Мне кажется, наиболее здравое и спокойное понимание разлада между Мастером и его учеником выразил Александр Гладков. В своих мемуарах он написал про это так (в небольшом сокращении): «Дело тут, как мне кажется, вовсе не в том, что Мейерхольд жречески сохранял какие-то главные «тайны ремесла» для одного себя, как это можно понять из комментариев Эйзенштейна, а в разности их натур. Высокомудрый интеллектуал Эйзенштейн, мне кажется, несколько наивно, а вернее, чересчур догматично относился к тому, что он сам называл «тайнами» ремесла или мастерства. Он верил в абсолютные законы поэтики… верил в правила и рецепты, остроумно и тонко определяя их и блестяще формулируя. Мейерхольд в них мало верил, и чем дальше, тем меньше… Однажды Мейерхольд сказал: «Я могу добиться одного и того же и подняв, и посадив актера». Он обладал виртуозным умением использовать свое огромное знание композиционных, пластических, музыкальных, ритмических, эмоционально-психологических закономерностей в искусстве, знание настолько глубокое, что оно уже стало в какой-то мере бессознательным. Как говорят музыканты, его мастерство находилось в кончиках пальцев. Он был, — во-первых, вторых и третьих — художник, а теоретик «постольку-поскольку». А Эйзенштейн — наоборот: в нем теоретик главенствовал. Из них двоих Моцартом был учитель. Вся художественная практика Мейерхольда — отрицание некоей всеобщей, универсальной системы создания спектакля, «отмычки», равно годной для всех «замков». Эйзенштейн же явно тяготел к созданию такой теории. И разумеется, вопрос ученика о «тайнах» ремесла мог у учителя вызвать недоумение или настроить его насмешливо».
Гладков пишет, не называя фамилии, что некий сотоварищ Эйзенштейна по ГВЫРМу назвал его «мистиком теории». Забыл ли мемуарист его имя или сам придумал фразу, не важно — определение, если вдуматься, очень точное… Заметим еще, что имя Сальери здесь витает в воздухе, хотя осторожно не называется. Нерешительность законная: пушкинская трактовка личности даровитого итальянца чересчур однозначна. Однако это не помешало Эйзенштейну посвятить в 1938 году свою первую книгу «Монтаж» «бедному Сальери» — «убийце музыки» и «искателю». Никакой отрицательной оценки в этом не содержалось: ведь, по мнению автора, без исканий — и не только в области алгебры, но и интегралов, и дифференциалов — «на стадии киноискусства уже не обойтись».
Тут мы снова остановимся, поскольку именно в этом месте следует рассказать о первом успехе Эйзенштейна на театральной стезе, когда до полного творческого и до неполного личного разлада с Учителем дело еще не дошло.
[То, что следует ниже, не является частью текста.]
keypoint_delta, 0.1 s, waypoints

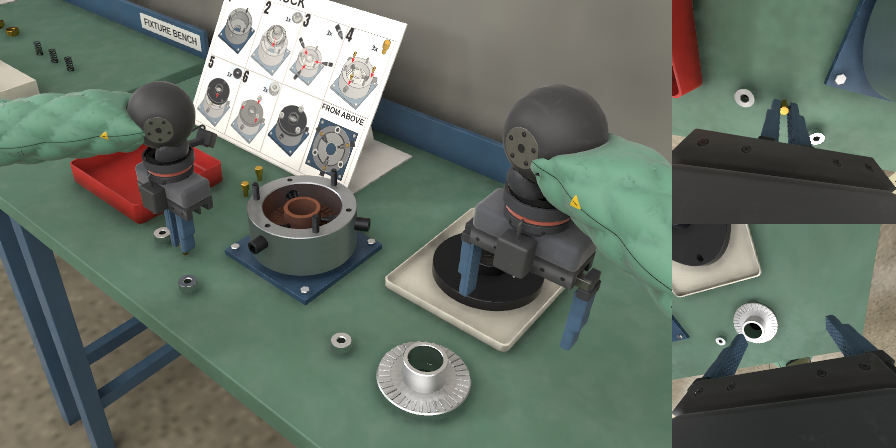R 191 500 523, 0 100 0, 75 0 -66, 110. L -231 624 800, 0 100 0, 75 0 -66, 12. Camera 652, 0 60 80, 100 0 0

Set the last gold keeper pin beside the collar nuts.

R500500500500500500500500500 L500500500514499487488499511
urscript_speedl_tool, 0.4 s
Шкловский назвал «Мудреца» пародией на театр. Да, пожалуй, это можно назвать пародией. Хотя скорее это была мнимо-вызывающая пощечина театру — классическому провинциальному «театру Островского». Пощечина в самой что ни на есть веселой и отнюдь не обидной, эксцентрически-гротесковой форме.
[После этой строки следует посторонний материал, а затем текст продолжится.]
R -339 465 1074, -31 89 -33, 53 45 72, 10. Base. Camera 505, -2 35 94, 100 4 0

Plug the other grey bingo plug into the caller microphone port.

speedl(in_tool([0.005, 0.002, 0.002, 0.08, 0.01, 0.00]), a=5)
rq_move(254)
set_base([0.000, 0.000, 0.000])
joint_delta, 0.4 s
Все элементы театра — все авторские тексты, все эмоции, все состояния от комизма до мелодрамы, от лирики до отчаяния — непринужденно переливались в клоунаду, шутовство и акробатику. При этом сохранялось оригинальное, то есть авторское, сочиненное Островским сюжетосложение, которое путем клоунадных «врезок», путем совмещения разных, полярно разных игровых кусков, путем скоморошеских шуток, смехотворных одеяний и грима, путем карикатурных и злободневных политических подначек превращалось в веселую тарабарскую карусель — что по идее должно было осмеивать исконно-театральное (а по сути мещанское) зрелище. Здесь ходили по проволоке молодые Григорий Александров (Голутвин) и шутовски размалеванный Иван Пырьев (Городулин), здесь выделывали кульбиты карикатурные генерал Жоффр и Милюков-Проливной (они же Крутицкий и Мамаев), здесь «порхала» на перше очаровательная Вера Янукова, сыгравшая немалую роль в жизнь Эйзенштейна.
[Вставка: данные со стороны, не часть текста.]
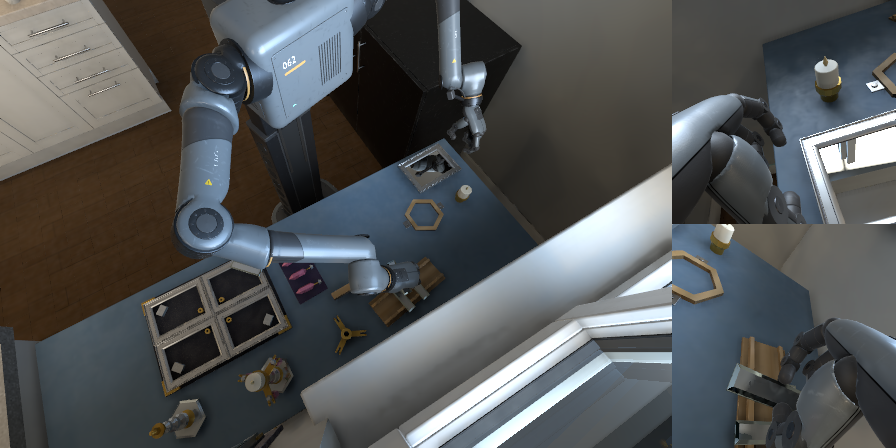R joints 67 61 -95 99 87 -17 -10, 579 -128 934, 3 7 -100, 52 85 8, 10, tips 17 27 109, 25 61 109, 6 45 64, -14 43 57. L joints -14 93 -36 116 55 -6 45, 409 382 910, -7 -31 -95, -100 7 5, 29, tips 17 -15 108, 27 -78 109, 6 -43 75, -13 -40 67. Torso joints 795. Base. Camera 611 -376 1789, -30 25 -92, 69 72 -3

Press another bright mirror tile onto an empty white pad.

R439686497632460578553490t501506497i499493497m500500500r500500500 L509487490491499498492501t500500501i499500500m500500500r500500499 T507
Источником «Мудреца» наверняка были московские впечатления: Камерный театр, «Зори» и «Мистерия-буфф» Мейерхольда, но первый резкий толчок к такому решению, по всей видимости, запал в память Эйзенштейна в 1921 году, когда юный реалист увидел в Художественном театре «На всякого мудреца довольно простоты».
Почти все рецензенты отметили в спектакле очевидные реминисценции, взывающие к Радлову, «Синей блузе», «фэксам», Фореггеру, но в первую очередь — к Мейерхольду. В дневнике за 1934 год Эйзенштейн написал: «Меня в искусство ввел Октябрь, перевернув мою карьеру инженера. Предоктябрьским в искусстве я себя не знаю… Мейерхольд переходит из эпохи в эпоху тараном Театрального Октября. Мы же зарождаемся внутри эпохи новостройками советского кино… Для меня театр — это Мейерхольд. За пределы театра — вырос я уже сам».
Еще один аспект — частный, но очень интересный. Мне казалось, что «сальеризм» в отношениях Эйзенштейна и Мейерхольда свойствен исключительно первому. Но оказалось, что им грешили оба, и это, как часто бывает, оказалось не самым плохим стимулом для творчества. Как раз в начале 1934 года Мейерхольд приступил к постановке спектакля, ставшего его блистательной удачей — «Дама с камелиями». На одной из репетиций он описывает сцену в деревне, куда приезжает героиня Маргерит (Зинаида Райх): «Она распускается здесь, как цветок… Маргерит возьмет стакан и наливает молоко, дает парное даже Гюставу и сама дует молоко… В новом здании, когда мы будем показывать этот спектакль, мы выведем настоящую корову и Маргерит будет сама доить молоко — этот акт я посвящу Эйзенштейну». Тут ядовитый намек на «деревенский» фильм своего бывшего ученика «Бежин луг», который он показал Мастеру перед своим отъездом за границу. В то время (1934 год), когда шла работа над спектаклем, Эйзенштейн переживал приступ острой неприязни к Мейерхольду («мой период острого Эдипа к нему»). Чуть позже последовало примирение.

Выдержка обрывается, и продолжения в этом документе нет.